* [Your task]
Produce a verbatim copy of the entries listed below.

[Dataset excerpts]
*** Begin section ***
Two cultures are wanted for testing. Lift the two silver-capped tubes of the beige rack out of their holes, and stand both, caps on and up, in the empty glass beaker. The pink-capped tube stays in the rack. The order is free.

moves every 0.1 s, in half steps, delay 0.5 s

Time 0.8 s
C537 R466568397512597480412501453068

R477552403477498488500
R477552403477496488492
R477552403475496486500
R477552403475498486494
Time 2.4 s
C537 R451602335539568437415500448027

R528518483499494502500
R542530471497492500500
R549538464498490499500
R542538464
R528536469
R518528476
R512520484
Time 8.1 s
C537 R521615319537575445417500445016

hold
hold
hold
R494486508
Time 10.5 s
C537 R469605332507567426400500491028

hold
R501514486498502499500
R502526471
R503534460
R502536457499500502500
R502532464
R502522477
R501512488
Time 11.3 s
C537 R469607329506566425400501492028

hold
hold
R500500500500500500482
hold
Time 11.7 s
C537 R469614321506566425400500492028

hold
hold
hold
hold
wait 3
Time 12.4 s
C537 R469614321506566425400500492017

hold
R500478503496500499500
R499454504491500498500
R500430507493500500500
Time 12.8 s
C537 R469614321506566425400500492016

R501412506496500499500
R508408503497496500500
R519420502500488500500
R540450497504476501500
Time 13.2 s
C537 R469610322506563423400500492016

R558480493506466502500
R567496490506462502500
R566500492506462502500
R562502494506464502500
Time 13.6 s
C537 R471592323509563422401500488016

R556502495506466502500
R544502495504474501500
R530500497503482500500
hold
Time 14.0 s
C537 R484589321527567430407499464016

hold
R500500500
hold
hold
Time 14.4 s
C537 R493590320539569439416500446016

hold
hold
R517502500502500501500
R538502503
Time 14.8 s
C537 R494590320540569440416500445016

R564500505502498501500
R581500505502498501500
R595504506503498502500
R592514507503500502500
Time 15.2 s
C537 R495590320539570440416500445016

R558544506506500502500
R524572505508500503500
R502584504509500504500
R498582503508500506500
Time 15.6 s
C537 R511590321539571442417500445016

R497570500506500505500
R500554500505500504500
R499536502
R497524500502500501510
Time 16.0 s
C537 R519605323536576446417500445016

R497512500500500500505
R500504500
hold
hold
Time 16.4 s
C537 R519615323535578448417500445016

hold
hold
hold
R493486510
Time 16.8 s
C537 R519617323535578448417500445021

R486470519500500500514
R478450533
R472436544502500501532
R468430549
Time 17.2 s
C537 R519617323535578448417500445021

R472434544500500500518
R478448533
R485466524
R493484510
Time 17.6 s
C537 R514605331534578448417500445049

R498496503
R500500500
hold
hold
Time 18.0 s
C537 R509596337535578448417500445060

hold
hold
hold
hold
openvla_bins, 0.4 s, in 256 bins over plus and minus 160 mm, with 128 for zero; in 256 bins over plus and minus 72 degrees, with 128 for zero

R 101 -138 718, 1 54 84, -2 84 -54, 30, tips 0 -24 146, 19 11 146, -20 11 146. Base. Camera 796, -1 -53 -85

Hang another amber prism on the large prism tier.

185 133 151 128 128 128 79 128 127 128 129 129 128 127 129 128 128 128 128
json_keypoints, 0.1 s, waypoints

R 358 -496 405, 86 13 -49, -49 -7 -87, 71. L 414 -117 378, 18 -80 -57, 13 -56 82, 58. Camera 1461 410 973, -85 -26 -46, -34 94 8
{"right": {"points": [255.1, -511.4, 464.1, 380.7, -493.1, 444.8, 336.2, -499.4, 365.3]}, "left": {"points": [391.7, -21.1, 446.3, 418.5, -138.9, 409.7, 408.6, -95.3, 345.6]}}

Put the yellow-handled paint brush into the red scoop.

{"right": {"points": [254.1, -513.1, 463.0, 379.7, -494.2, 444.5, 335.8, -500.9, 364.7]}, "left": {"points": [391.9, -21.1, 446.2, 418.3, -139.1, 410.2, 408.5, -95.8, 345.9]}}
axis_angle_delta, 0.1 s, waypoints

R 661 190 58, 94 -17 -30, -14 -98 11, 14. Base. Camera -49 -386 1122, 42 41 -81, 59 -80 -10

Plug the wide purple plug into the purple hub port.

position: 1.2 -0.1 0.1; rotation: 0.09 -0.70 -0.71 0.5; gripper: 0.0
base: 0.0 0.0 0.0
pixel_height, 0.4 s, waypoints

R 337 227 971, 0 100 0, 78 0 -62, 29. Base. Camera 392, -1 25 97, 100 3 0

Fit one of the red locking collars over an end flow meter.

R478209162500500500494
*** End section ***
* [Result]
Two cultures are wanted for testing. Lift the two silver-capped tubes of the beige rack out of their holes, and stand both, caps on and up, in the empty glass beaker. The pink-capped tube stays in the rack. The order is free.

moves every 0.1 s, in half steps, delay 0.5 s

Time 0.8 s
C537 R466568397512597480412501453068

R477552403477498488500
R477552403477496488492
R477552403475496486500
R477552403475498486494
Time 2.4 s
C537 R451602335539568437415500448027

R528518483499494502500
R542530471497492500500
R549538464498490499500
R542538464
R528536469
R518528476
R512520484
Time 8.1 s
C537 R521615319537575445417500445016

hold
hold
hold
R494486508
Time 10.5 s
C537 R469605332507567426400500491028

hold
R501514486498502499500
R502526471
R503534460
R502536457499500502500
R502532464
R502522477
R501512488
Time 11.3 s
C537 R469607329506566425400501492028

hold
hold
R500500500500500500482
hold
Time 11.7 s
C537 R469614321506566425400500492028

hold
hold
hold
hold
wait 3
Time 12.4 s
C537 R469614321506566425400500492017

hold
R500478503496500499500
R499454504491500498500
R500430507493500500500
Time 12.8 s
C537 R469614321506566425400500492016

R501412506496500499500
R508408503497496500500
R519420502500488500500
R540450497504476501500
Time 13.2 s
C537 R469610322506563423400500492016

R558480493506466502500
R567496490506462502500
R566500492506462502500
R562502494506464502500
Time 13.6 s
C537 R471592323509563422401500488016

R556502495506466502500
R544502495504474501500
R530500497503482500500
hold
Time 14.0 s
C537 R484589321527567430407499464016

hold
R500500500
hold
hold
Time 14.4 s
C537 R493590320539569439416500446016

hold
hold
R517502500502500501500
R538502503
Time 14.8 s
C537 R494590320540569440416500445016

R564500505502498501500
R581500505502498501500
R595504506503498502500
R592514507503500502500
Time 15.2 s
C537 R495590320539570440416500445016

R558544506506500502500
R524572505508500503500
R502584504509500504500
R498582503508500506500
Time 15.6 s
C537 R511590321539571442417500445016

R497570500506500505500
R500554500505500504500
R499536502
R497524500502500501510
Time 16.0 s
C537 R519605323536576446417500445016

R497512500500500500505
R500504500
hold
hold
Time 16.4 s
C537 R519615323535578448417500445016

hold
hold
hold
R493486510
Time 16.8 s
C537 R519617323535578448417500445021

R486470519500500500514
R478450533
R472436544502500501532
R468430549
Time 17.2 s
C537 R519617323535578448417500445021

R472434544500500500518
R478448533
R485466524
R493484510
Time 17.6 s
C537 R514605331534578448417500445049

R498496503
R500500500
hold
hold
Time 18.0 s
C537 R509596337535578448417500445060

hold
hold
hold
hold
openvla_bins, 0.4 s, in 256 bins over plus and minus 160 mm, with 128 for zero; in 256 bins over plus and minus 72 degrees, with 128 for zero

R 101 -138 718, 1 54 84, -2 84 -54, 30, tips 0 -24 146, 19 11 146, -20 11 146. Base. Camera 796, -1 -53 -85

Hang another amber prism on the large prism tier.

185 133 151 128 128 128 79 128 127 128 129 129 128 127 129 128 128 128 128
json_keypoints, 0.1 s, waypoints

R 358 -496 405, 86 13 -49, -49 -7 -87, 71. L 414 -117 378, 18 -80 -57, 13 -56 82, 58. Camera 1461 410 973, -85 -26 -46, -34 94 8
{"right": {"points": [255.1, -511.4, 464.1, 380.7, -493.1, 444.8, 336.2, -499.4, 365.3]}, "left": {"points": [391.7, -21.1, 446.3, 418.5, -138.9, 409.7, 408.6, -95.3, 345.6]}}

Put the yellow-handled paint brush into the red scoop.

{"right": {"points": [254.1, -513.1, 463.0, 379.7, -494.2, 444.5, 335.8, -500.9, 364.7]}, "left": {"points": [391.9, -21.1, 446.2, 418.3, -139.1, 410.2, 408.5, -95.8, 345.9]}}
axis_angle_delta, 0.1 s, waypoints

R 661 190 58, 94 -17 -30, -14 -98 11, 14. Base. Camera -49 -386 1122, 42 41 -81, 59 -80 -10

Plug the wide purple plug into the purple hub port.

position: 1.2 -0.1 0.1; rotation: 0.09 -0.70 -0.71 0.5; gripper: 0.0
base: 0.0 0.0 0.0
pixel_height, 0.4 s, waypoints

R 337 227 971, 0 100 0, 78 0 -62, 29. Base. Camera 392, -1 25 97, 100 3 0

Fit one of the red locking collars over an end flow meter.

R478209162500500500494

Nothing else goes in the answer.